Turning a blind eye to data privacy is a dangerous game

The smallest slice of personal data can pose a serious threat to personal privacy if it ends up in the wrong hands. Even back in 2000, it was possible to uniquely identify 87% of people with just three pieces of personal data: gender, postcode and full date of birth. Fast-forward 21 years where endless amounts of personal data have been uploaded online, and the landscape for attackers has grown significantly.

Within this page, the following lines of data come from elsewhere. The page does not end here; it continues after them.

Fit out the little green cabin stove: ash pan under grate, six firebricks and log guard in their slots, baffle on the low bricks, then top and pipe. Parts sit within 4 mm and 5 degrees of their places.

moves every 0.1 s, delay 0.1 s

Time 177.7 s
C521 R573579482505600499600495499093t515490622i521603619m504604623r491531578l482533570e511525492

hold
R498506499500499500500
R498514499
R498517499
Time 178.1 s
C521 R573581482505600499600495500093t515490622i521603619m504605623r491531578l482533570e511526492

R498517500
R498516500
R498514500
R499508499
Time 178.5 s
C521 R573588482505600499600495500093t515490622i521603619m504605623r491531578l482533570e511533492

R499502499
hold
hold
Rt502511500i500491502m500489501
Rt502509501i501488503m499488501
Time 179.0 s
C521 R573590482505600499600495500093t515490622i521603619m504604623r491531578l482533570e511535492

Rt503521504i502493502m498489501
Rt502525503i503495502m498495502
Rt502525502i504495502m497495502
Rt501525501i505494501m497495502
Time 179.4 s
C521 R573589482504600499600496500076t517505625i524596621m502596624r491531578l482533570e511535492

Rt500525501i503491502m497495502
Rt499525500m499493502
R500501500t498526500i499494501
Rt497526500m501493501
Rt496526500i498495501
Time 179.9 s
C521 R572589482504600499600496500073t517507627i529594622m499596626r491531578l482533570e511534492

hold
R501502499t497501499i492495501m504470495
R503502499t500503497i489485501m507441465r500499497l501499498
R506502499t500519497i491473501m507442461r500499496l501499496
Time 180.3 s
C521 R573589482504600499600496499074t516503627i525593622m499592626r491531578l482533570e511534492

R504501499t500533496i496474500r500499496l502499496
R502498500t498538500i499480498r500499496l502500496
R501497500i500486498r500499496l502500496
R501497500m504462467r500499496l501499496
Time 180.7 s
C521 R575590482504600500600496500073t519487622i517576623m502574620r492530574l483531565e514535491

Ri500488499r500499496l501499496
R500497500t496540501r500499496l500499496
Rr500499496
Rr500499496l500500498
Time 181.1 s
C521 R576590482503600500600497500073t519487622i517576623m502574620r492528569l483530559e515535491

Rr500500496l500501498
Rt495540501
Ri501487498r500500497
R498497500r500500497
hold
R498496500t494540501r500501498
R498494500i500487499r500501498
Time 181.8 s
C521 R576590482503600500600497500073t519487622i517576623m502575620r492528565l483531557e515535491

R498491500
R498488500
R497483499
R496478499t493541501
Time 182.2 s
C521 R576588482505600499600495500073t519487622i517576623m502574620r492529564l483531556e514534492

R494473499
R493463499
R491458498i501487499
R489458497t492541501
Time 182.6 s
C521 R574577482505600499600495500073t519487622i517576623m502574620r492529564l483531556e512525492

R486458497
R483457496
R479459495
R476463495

An analysis of the 100 biggest breaches by Imperva Research Labs found that 76% of the data stolen was personally identifiable information (PII) and, more worryingly, the rate at which our data is being compromised continues to accelerate. Since 2017, the number of data breaches has increased more than 30% each year. During this time, the number of records breached has increased by more than 130% per year. In January 2021 alone, more than 870 million records were compromised – more than all of 2017.

Scraping it together

Although individual pieces of personal data rarely hold considerable value on their own, the real value for bad actors comes thanks to web scraping bots. This is the process of deploying bots to extract high volumes of data across multiple websites. The LinkedIn user profile scraping incident is a prime example of this, which saw bots efficiently capture public facing data of over 700 million users. Think of it like a virtual version of the Kevin Bacon Game, allowing hackers to join the dots between seemingly disparate pieces of information to gain a clear picture of the user.

Such data can become an identity thief’s golden ticket – for instance, allowing them to destroy the credit rating of the victim. Aside from the impact on individuals, the financial implications for businesses – and society as a whole – are huge. It’s estimated that fraud now costs the UK as a whole around £137bn every year. Although it has been a gradual process, most organisations are now at the stage where they understand the importance of securely managing personal data. If organisations are reluctant to take data protection security, there’s no shortage of regulatory bodies to ensure they are complaint.

It all boils down to consent

Part of the difficulty for businesses is that there are over 130 global jurisdictions with various data privacy and protection laws – and in nearly all cases every government and commercial organisation that stores PII is subject to their requirements. The financial penalties can be significant – GDPR violations can result in fines of up to €20 million or 4% of annual global turnover for example – but this is just the tip of the iceberg. Organisations also have to deal with notification requirements, audits, legal remediation, and credit monitoring for victims. Certain sectors have even more to deal with – for example, in many jurisdictions health information is in its own special category, with extra attention paid to how data is handled and managed. 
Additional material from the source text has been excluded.